In January 2019, the landlady of an apartment building announced to her tenants that she wanted to install thermal insulation on the exterior facade. The tenants of the building declared that they wanted to tolerate the measures. Since the construction work was postponed, the landlady issued another letter in November 2019, in which she again asked the tenants to tolerate the measures. The construction work was to begin in mid-January or mid-March 2020. The declaration of acquiescence was to be made by December 31, 2019. The grace period was dated January 06.
As the landlady had not received a declaration of acquiescence from the landlords by January 14, she filed a lawsuit (AZ VIII ZB 44/20). The tenants responded to this on the same day as service of the action and submitted a declaration of acquiescence to the legal representative. This was dated December 22, 2019. The tenants also stated that they had sent the declaration of acquiescence by mail in December. The landlady thus declared the legal dispute settled. The Berlin Köpenick Local Court imposed the costs of the legal dispute on the landlady. However, the landlord was of the opinion that the tenants should bear the costs of the legal dispute because it had not received the declaration of acquiescence in good time.
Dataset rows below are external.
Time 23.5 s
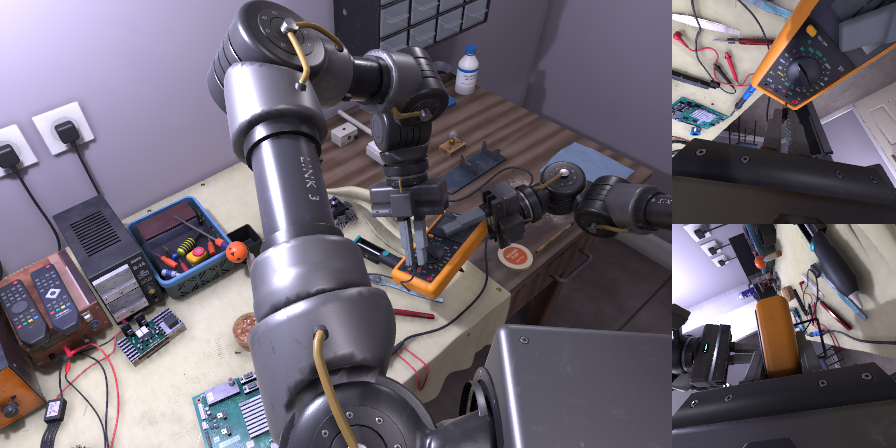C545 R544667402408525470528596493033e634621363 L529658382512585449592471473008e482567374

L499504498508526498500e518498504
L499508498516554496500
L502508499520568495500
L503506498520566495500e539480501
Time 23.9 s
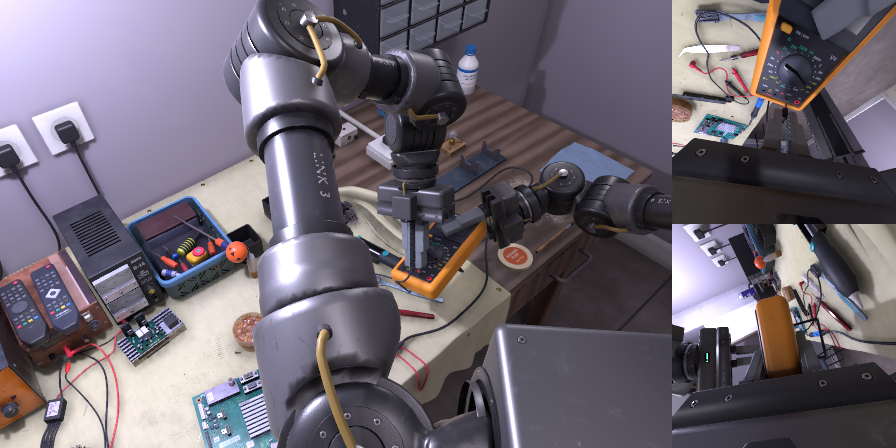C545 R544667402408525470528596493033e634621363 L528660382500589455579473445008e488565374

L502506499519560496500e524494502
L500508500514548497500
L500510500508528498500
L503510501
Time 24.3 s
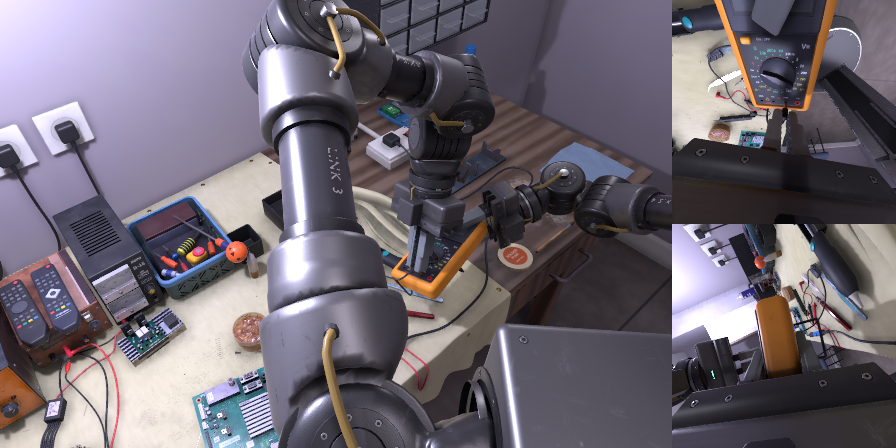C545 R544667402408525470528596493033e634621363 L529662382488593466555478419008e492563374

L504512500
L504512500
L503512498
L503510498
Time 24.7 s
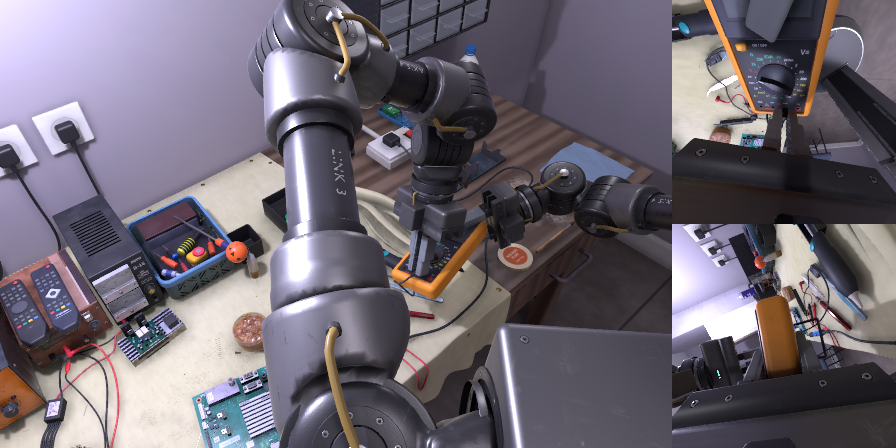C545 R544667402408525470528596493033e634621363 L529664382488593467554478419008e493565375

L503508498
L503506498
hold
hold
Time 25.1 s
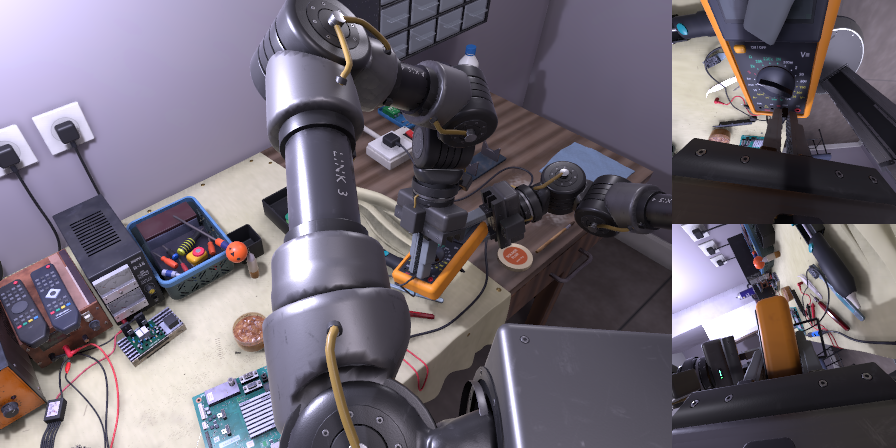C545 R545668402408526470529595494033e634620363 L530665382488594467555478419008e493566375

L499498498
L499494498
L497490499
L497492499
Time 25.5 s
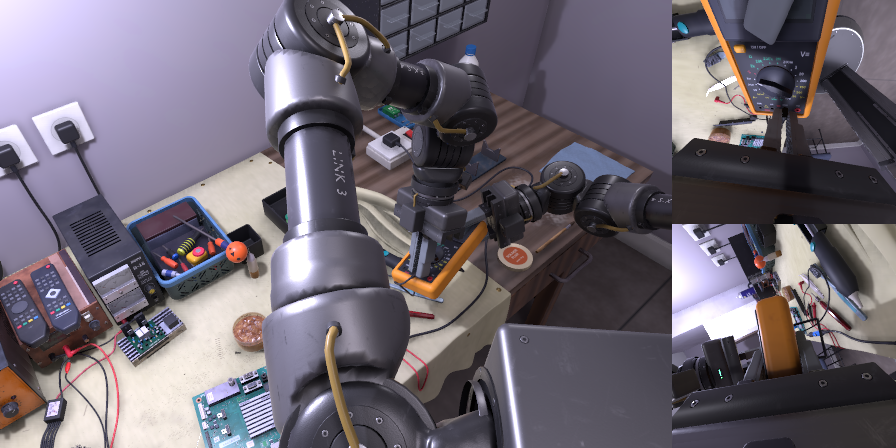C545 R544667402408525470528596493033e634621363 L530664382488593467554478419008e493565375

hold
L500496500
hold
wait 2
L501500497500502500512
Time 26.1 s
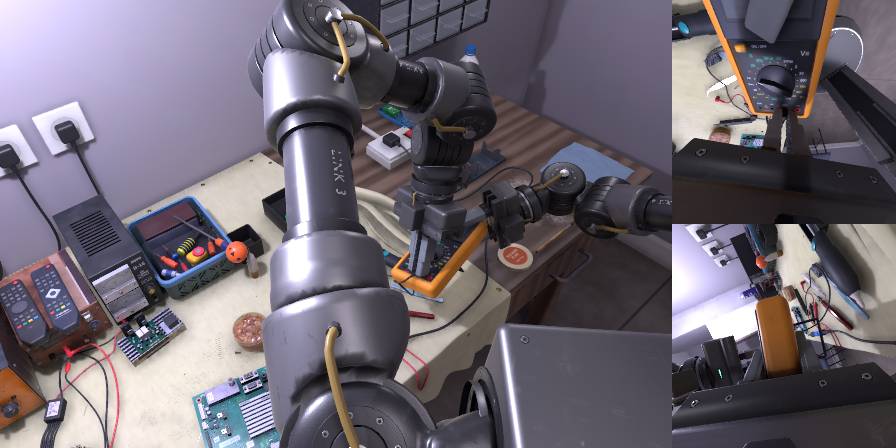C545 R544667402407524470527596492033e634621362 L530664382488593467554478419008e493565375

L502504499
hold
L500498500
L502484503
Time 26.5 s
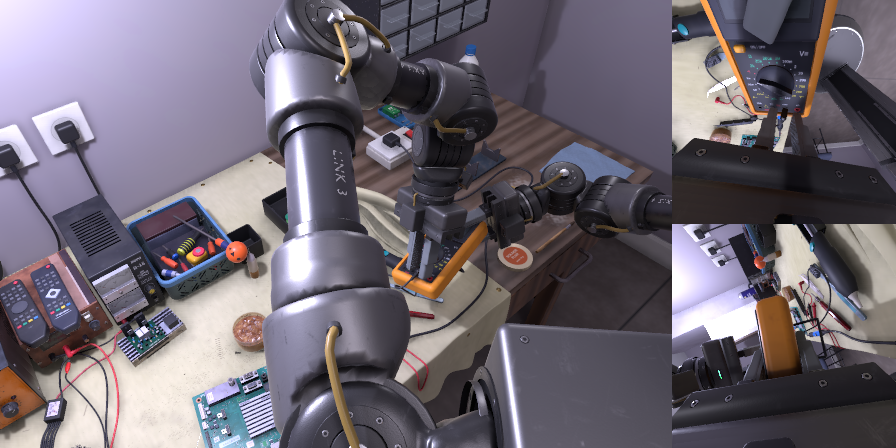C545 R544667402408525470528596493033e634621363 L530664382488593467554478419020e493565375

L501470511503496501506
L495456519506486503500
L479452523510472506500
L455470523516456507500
Both the Regional Court and the Federal Court of Justice rejected the landlady's claim. As an explanation, the courts stated that there was no reason to file a lawsuit up to that point. Thus, the demand for acquiescence should have been followed by a reminder first. It should also be noted that the tenants had already given their consent in the first request to tolerate maintenance measures in January 2019. It should also be noted that the tenants were in principle not in default. Because the due date of the acquiescence notice could even be questioned until the start of construction.